Okay, the reaction is this:

Naphthalene + HNO3 ---> NitroNapthalene

The limiting reagent is Naphthalene
The excess is the nitric acid

The equation is 1:1 balanced as far as I know

3 g of Nap used in the experiment x 1mol/128.17 g/mol = .023 mol Nap

12.69 g used in the experiment x 1 mol/63.01 g/mol = .201 mol NO3

How to do calculate the theoretical yield of nictroNapthalene using this info?? (Also, I looked up the mol weight of nitroNapthalene and it's 173.17 g/mol if that helps any)

Thanks

The limiting reagent is Naphthalene, which means that the moles of NitroNapthalene will equal the moles of Napthalene.

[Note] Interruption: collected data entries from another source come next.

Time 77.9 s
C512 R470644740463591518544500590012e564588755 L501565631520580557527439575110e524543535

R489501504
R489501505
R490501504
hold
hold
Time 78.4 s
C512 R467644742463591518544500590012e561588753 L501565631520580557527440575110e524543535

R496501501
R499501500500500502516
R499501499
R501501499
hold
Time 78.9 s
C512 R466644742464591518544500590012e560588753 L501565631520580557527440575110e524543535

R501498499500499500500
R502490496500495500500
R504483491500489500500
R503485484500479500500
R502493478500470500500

Using your calculations, but with two extra-significant figures, moles of Napthalene=moles of NitroNapthalene.

0.02341 moles of Napthalene=0.02341 moles of NitroNapthalene

0.02341 moles of NitroNapthalene*(173.17 g/mol)= Theoretical Yield

***I used an extra digit because it usually makes a difference when calculating the answer that your text wants. Also, these types of questions usually contain three significant figures, and usually want an answer with three significant figures.

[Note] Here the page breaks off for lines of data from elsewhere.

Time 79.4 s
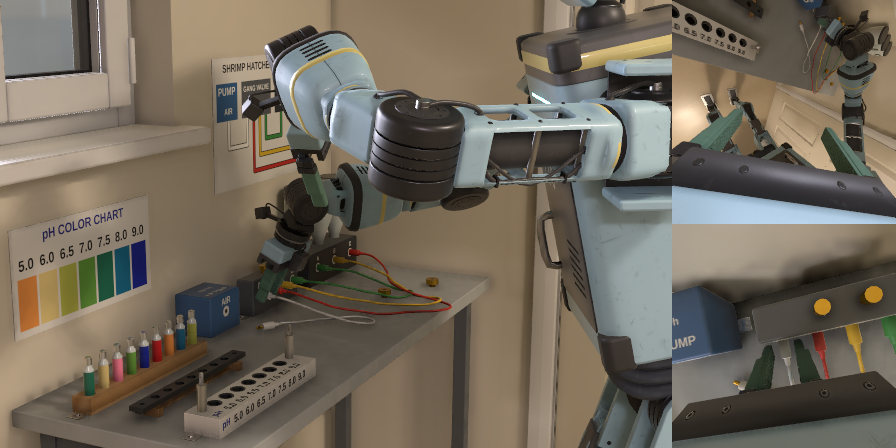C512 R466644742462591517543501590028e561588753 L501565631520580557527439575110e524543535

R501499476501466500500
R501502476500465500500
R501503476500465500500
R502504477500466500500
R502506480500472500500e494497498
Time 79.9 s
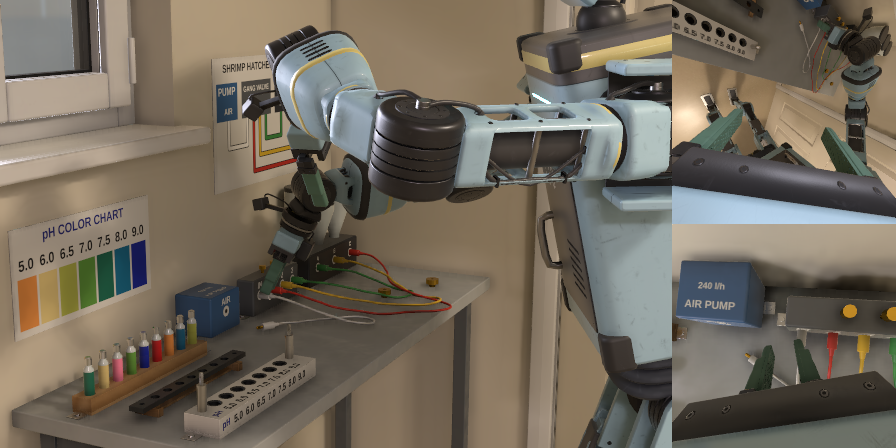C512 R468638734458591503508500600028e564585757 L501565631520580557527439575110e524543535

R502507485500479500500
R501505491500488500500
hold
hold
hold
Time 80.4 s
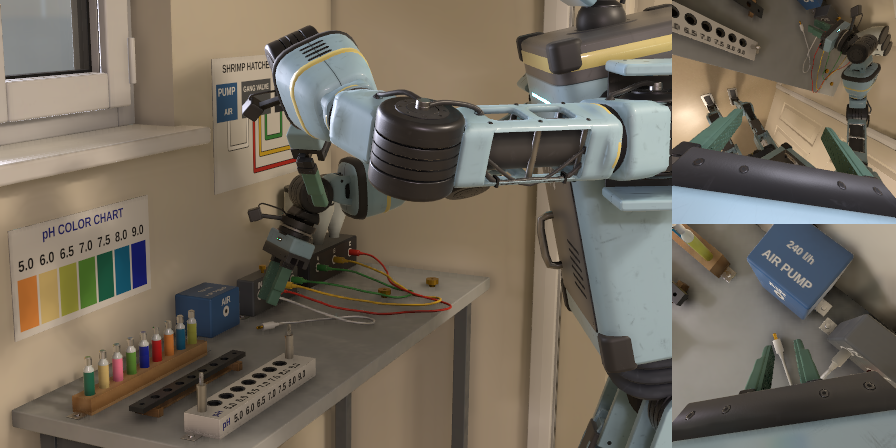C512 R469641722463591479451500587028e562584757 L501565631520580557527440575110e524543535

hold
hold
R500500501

To calculate the theoretical yield of nitroNapthalene using the given information, we need to first determine the balanced equation between naphthalene and nitroNapthalene. Assuming the equation is indeed balanced, as you mentioned (1:1), we can use the stoichiometry of the reaction to determine the amount of nitroNapthalene that should be produced from the given amount of naphthalene.

From the balanced equation, we can see that 1 mole of naphthalene reacts with 1 mole of nitroNapthalene. Therefore, the mole ratio between naphthalene and nitroNapthalene is 1:1.

Given that 3 g of naphthalene was used in the experiment, we have calculated that it corresponds to 0.023 mol of naphthalene.
Since the mole ratio is 1:1, we can conclude that the theoretical yield of nitroNapthalene should also be 0.023 mol.

To convert this theoretical yield from moles to grams, we can use the molar mass of nitroNapthalene, which you provided as 173.17 g/mol. Multiplying the molar mass by the number of moles gives:

0.023 mol * 173.17 g/mol = 3.98 g

Therefore, the theoretical yield of nitroNapthalene, based on the given information, is 3.98 grams.